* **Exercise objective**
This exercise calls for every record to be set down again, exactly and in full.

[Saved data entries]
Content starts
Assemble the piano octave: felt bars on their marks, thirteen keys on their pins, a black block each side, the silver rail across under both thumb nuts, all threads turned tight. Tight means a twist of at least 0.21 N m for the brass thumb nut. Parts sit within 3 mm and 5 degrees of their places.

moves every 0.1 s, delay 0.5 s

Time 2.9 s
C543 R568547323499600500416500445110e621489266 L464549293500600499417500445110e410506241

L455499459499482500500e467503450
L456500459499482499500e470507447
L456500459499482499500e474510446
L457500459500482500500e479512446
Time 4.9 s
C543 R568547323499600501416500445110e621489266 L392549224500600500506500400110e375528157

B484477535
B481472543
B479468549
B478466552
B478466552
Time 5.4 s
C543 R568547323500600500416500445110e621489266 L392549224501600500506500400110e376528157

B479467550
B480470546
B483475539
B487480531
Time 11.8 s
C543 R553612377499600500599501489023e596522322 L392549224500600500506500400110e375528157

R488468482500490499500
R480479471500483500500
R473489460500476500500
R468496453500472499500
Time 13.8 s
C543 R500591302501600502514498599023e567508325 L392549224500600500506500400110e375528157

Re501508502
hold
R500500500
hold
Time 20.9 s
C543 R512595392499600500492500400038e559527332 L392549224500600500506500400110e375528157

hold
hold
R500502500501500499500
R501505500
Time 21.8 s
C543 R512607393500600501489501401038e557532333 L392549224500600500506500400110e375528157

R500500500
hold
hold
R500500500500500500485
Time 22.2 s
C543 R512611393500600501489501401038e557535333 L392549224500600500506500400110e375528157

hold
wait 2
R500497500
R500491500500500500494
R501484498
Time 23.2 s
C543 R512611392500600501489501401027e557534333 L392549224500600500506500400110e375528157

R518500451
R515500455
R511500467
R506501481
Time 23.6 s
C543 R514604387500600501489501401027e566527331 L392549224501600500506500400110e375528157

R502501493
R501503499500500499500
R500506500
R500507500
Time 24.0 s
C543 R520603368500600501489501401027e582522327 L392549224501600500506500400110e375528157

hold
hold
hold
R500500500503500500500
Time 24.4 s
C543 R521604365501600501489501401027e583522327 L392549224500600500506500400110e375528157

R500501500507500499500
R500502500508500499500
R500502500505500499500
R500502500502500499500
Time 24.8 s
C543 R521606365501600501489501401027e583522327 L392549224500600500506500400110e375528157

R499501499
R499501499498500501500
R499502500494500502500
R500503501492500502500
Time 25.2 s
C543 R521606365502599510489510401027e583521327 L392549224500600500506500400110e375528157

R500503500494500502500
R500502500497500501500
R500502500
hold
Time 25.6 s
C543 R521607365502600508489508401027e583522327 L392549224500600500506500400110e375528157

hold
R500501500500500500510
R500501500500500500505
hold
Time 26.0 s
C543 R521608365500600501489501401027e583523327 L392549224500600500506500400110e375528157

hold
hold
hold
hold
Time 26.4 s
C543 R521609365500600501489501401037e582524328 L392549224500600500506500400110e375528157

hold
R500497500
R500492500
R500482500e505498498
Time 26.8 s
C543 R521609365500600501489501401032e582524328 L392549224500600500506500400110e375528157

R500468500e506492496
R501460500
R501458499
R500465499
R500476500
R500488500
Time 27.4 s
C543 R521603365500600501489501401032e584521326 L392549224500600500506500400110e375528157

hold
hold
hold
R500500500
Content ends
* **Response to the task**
Assemble the piano octave: felt bars on their marks, thirteen keys on their pins, a black block each side, the silver rail across under both thumb nuts, all threads turned tight. Tight means a twist of at least 0.21 N m for the brass thumb nut. Parts sit within 3 mm and 5 degrees of their places.

moves every 0.1 s, delay 0.5 s

Time 2.9 s
C543 R568547323499600500416500445110e621489266 L464549293500600499417500445110e410506241

L455499459499482500500e467503450
L456500459499482499500e470507447
L456500459499482499500e474510446
L457500459500482500500e479512446
Time 4.9 s
C543 R568547323499600501416500445110e621489266 L392549224500600500506500400110e375528157

B484477535
B481472543
B479468549
B478466552
B478466552
Time 5.4 s
C543 R568547323500600500416500445110e621489266 L392549224501600500506500400110e376528157

B479467550
B480470546
B483475539
B487480531
Time 11.8 s
C543 R553612377499600500599501489023e596522322 L392549224500600500506500400110e375528157

R488468482500490499500
R480479471500483500500
R473489460500476500500
R468496453500472499500
Time 13.8 s
C543 R500591302501600502514498599023e567508325 L392549224500600500506500400110e375528157

Re501508502
hold
R500500500
hold
Time 20.9 s
C543 R512595392499600500492500400038e559527332 L392549224500600500506500400110e375528157

hold
hold
R500502500501500499500
R501505500
Time 21.8 s
C543 R512607393500600501489501401038e557532333 L392549224500600500506500400110e375528157

R500500500
hold
hold
R500500500500500500485
Time 22.2 s
C543 R512611393500600501489501401038e557535333 L392549224500600500506500400110e375528157

hold
wait 2
R500497500
R500491500500500500494
R501484498
Time 23.2 s
C543 R512611392500600501489501401027e557534333 L392549224500600500506500400110e375528157

R518500451
R515500455
R511500467
R506501481
Time 23.6 s
C543 R514604387500600501489501401027e566527331 L392549224501600500506500400110e375528157

R502501493
R501503499500500499500
R500506500
R500507500
Time 24.0 s
C543 R520603368500600501489501401027e582522327 L392549224501600500506500400110e375528157

hold
hold
hold
R500500500503500500500
Time 24.4 s
C543 R521604365501600501489501401027e583522327 L392549224500600500506500400110e375528157

R500501500507500499500
R500502500508500499500
R500502500505500499500
R500502500502500499500
Time 24.8 s
C543 R521606365501600501489501401027e583522327 L392549224500600500506500400110e375528157

R499501499
R499501499498500501500
R499502500494500502500
R500503501492500502500
Time 25.2 s
C543 R521606365502599510489510401027e583521327 L392549224500600500506500400110e375528157

R500503500494500502500
R500502500497500501500
R500502500
hold
Time 25.6 s
C543 R521607365502600508489508401027e583522327 L392549224500600500506500400110e375528157

hold
R500501500500500500510
R500501500500500500505
hold
Time 26.0 s
C543 R521608365500600501489501401027e583523327 L392549224500600500506500400110e375528157

hold
hold
hold
hold
Time 26.4 s
C543 R521609365500600501489501401037e582524328 L392549224500600500506500400110e375528157

hold
R500497500
R500492500
R500482500e505498498
Time 26.8 s
C543 R521609365500600501489501401032e582524328 L392549224500600500506500400110e375528157

R500468500e506492496
R501460500
R501458499
R500465499
R500476500
R500488500
Time 27.4 s
C543 R521603365500600501489501401032e584521326 L392549224500600500506500400110e375528157

hold
hold
hold
R500500500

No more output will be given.